It was hard. She felt like she shouldn’t do it. Angela wanted to stay here, curled around her baby’s pillow, forever. She pretended it was him, even if Tucker had declared cuddles “too girly” when he was ten.
If she had known, Angela would have demanded a cuddle that morning. Of course, if she had known, she would never have allowed Tucker to go in the first place. Tucker was exceptionally good at sneaking out, which drove Angela and Maurice bonkers, but she supposed that was moot now.
She first extracted herself to the kitchen. Maurice was in the living room, flipping listlessly through television channels like he sought something but couldn’t remember what. They met eyes briefly, but then Maurice looked back to the tv and the endless flipping channels.
“I need to take a walk,” Angela suddenly said, eyeing the fridge with dismay. She didn’t have the energy to cook or even reheat anything. She wasn’t even hungry.
She didn’t remember eating today, but that was a whole other thing.
“Be safe,” Maurice answered.
Angela hummed and grabbed her coat. It wasn’t particularly cold, but the coat had a deep hood she could flip up. She didn’t want to be recognized, she didn’t want her neighbors coming up to her and reminding her that her only baby was dead.

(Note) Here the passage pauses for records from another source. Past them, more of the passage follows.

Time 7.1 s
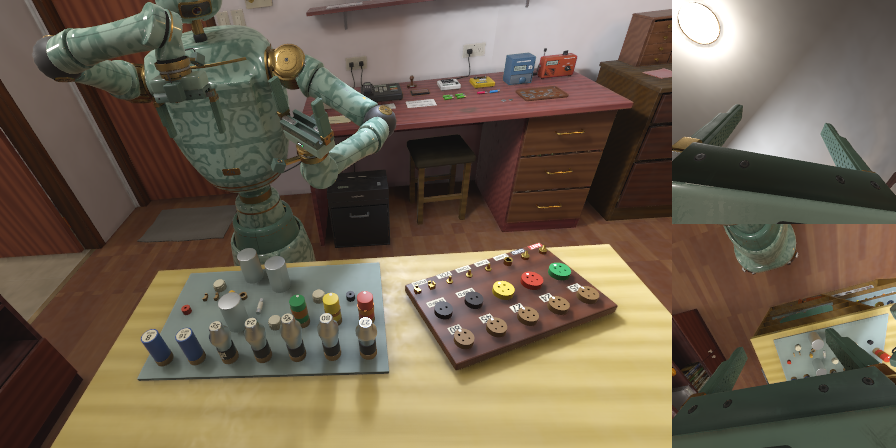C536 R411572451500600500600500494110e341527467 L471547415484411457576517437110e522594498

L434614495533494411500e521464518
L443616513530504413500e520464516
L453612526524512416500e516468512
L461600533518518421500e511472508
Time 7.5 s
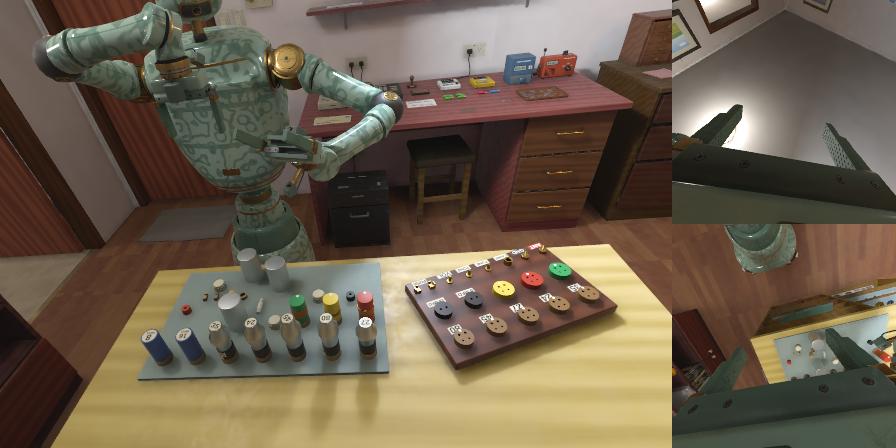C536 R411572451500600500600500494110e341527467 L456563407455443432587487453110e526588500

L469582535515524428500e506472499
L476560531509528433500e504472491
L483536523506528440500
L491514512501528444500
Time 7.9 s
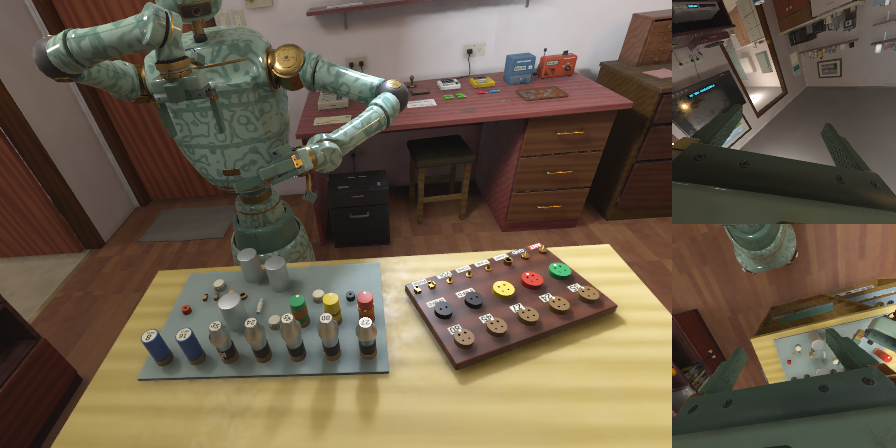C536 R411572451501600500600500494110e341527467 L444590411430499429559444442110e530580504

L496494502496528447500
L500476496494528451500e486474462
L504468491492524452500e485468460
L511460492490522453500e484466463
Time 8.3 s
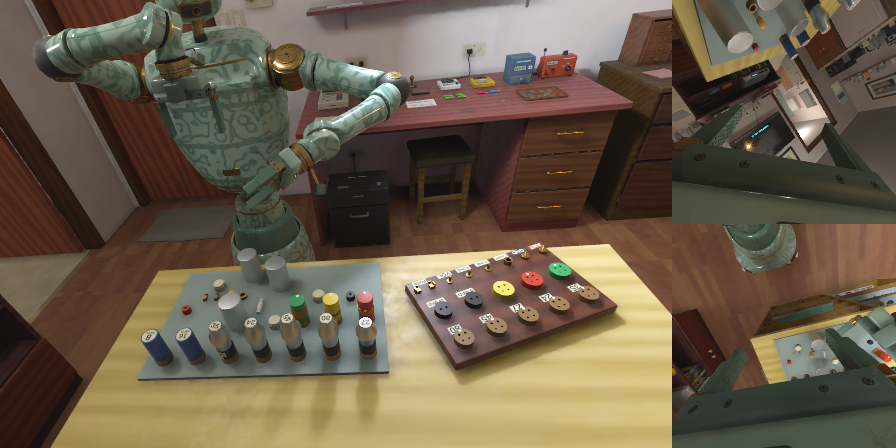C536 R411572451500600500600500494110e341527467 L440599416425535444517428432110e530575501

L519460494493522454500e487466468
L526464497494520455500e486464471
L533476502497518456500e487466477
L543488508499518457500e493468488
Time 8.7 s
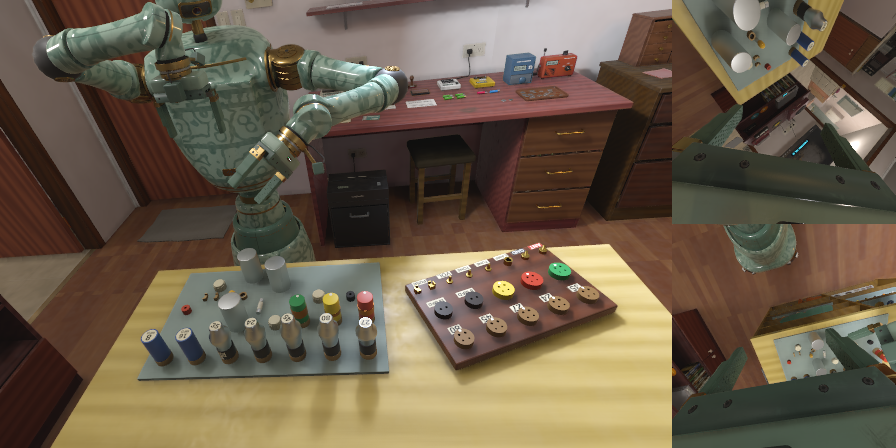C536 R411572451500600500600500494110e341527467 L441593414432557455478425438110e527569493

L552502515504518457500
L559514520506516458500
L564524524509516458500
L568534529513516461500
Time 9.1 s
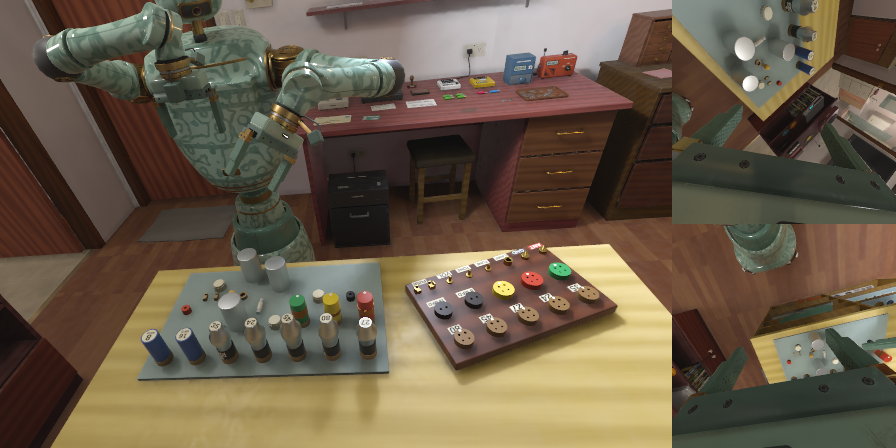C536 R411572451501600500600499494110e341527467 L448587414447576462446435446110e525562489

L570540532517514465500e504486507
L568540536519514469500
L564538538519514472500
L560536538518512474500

Angela left the house. She liked walks in the past. When Tucker was younger, he’d accompany her. In fact, when Tucker had playdates with the Fentons, Angela would just walk him over. She’d chat with Jack and Maddie, Tucker and Danny would play, and Tucker would happily talk all the way home about how his friend was “the only fun girl in class”. That didn’t end up being entirely true, but they hadn’t known then.
Angela’s line of thought brought her to a place she hadn’t anticipated.

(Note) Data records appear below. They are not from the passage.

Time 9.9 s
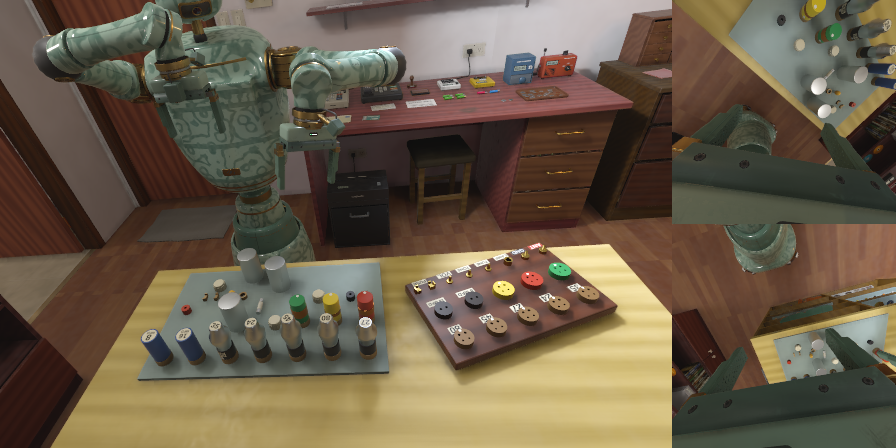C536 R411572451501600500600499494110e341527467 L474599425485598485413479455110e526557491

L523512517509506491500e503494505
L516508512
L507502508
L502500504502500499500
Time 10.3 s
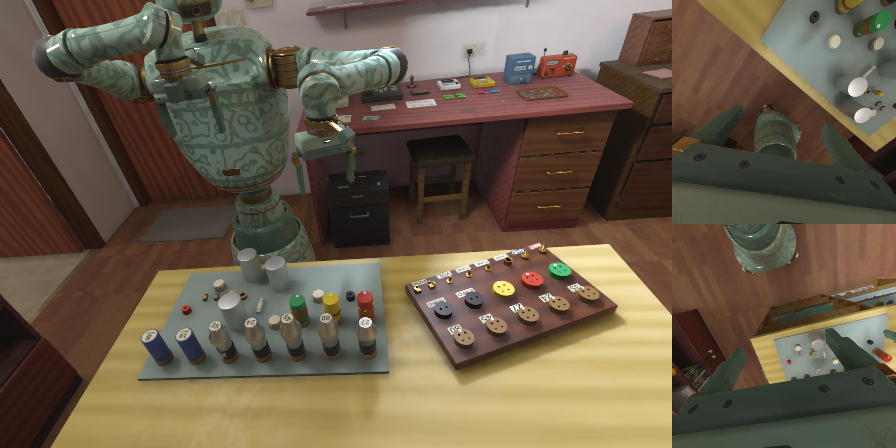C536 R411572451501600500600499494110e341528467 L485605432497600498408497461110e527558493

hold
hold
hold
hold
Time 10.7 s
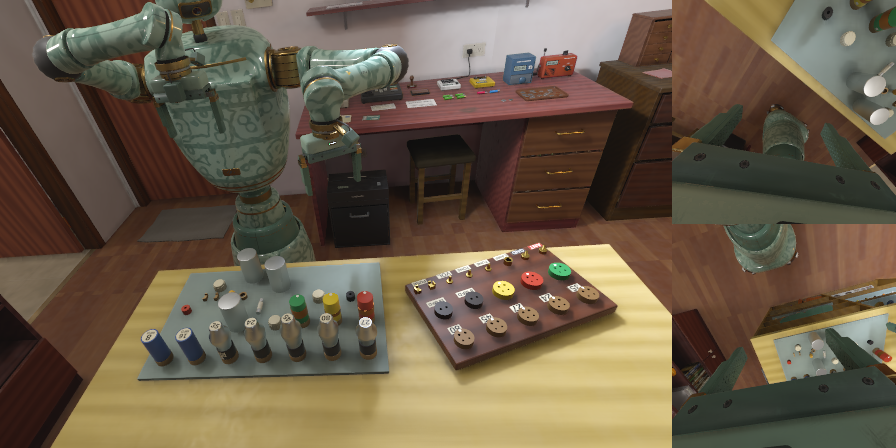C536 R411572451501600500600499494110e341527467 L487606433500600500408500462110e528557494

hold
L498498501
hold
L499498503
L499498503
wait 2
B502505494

Despite the now deceased family, FentonWorks still stood loud and proud. Its neon lights lit up the sky. The metal deck on top reached for the moon. There were two flags on flagpoles by the front door—the good old American flag (Jack bled red white and blue), and a pink, blue, and white one that Angela didn’t quite recognize. She thought she may have seen it in Tucker’s room before, too, though significantly smaller.
The inner house was dark. All except a light on the second floor. A bedroom.
A boy stood in it, watching the sky. Angela’s heart clenched immediately, painfully. The family was deceased, except one. The house was dark, except for one room.
The Fentons were dead, but Danny still lived.
Angela considered going to the door. She had known Danny since he was a little girl in diapers. Danny and Tucker had been in the same preschool class, and they’d stuck together like glue. Angela had watched Danny grow almost as much as she’d watched Tucker, the two of them practically inseparable. They’d had arguments, of course—all friends did—but at the end of every day, Tucker and Danny had come away from it better and better friends.
And Angela had nearly forgotten him. Freshly orphaned, Danny stood in his huge empty home all alone.
Angela’s fist hovered at the door, her heart aching with a new grief. Angela’s life was a disaster, since her son’s passing, but this… this was control. Control she needed.
She missed momming someone. Maybe she could step in and be a surrogate for a boy who surely missed sonning someone nearly as much.
…Maybe Maurice could stand to dad someone, too. Maybe it’d be good for him.
Angela turned around, hovered on the doorstep. What if something bad happened in the short time she was gone…? She glanced up. Danny still stood in his window, watching the sky. Angela swallowed. She would have to be quick. Luckily, they weren’t far.
Angela breached her front door. Maurice was still flicking through channels, but he no longer watched the television. His face was in his hand. He was deeply in mourning.
He looked at her through wet, stricken eyes. “Ange…?” he said when he noticed the look in her eye.
“Get up,” Angela said, flicking off the kitchen lights. “Get shoes on.”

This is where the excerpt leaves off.